The United States is not a union, it’s not exclusively of states, and for most of US history it hasn’t been limited to the Americas.
“Colonized people, those living under occupations, and those living in the shadow of military bases are often uncounted.”
In this series, we ask acclaimed authors to answer five questions about their book. This week’s featured author is Daniel Immerwahr. Immerwahr is an Associate Professor of History at Northwestern University. His book is How to Hide an Empire: A History of the Greater United States.
Roberto Sirvent: How can your book help BAR readers understand the current political and social climate?

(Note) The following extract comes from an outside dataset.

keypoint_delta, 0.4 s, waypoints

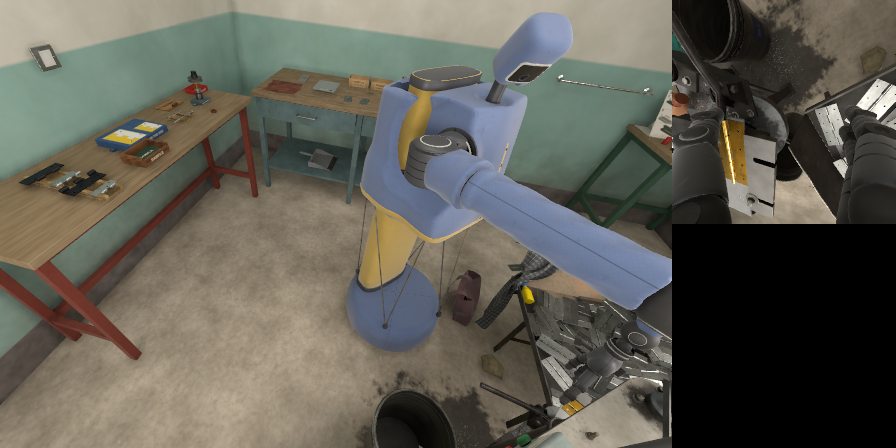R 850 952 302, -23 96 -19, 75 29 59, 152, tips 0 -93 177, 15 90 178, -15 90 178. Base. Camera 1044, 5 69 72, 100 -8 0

Daniel Immerwahr: My book is about the parts of the United States beyond its mainland: territories, occupied zones, and military bases. It’s easy, from Chicago or Dallas, to overlook these parts. But what my book shows is that not only have millions of people lived in them (as millions do today), but that they’ve been on the front lines of history. World War II started with fighting in the U.S. territories—not just Pearl Harbor in Hawai‘i, but Guam, the Philippines, and Wake Island, too. It was in the territories that the United States saw the bloodiest fighting. The Global War on Terror also started with an overseas outpost of the United States, a military base in the Middle East.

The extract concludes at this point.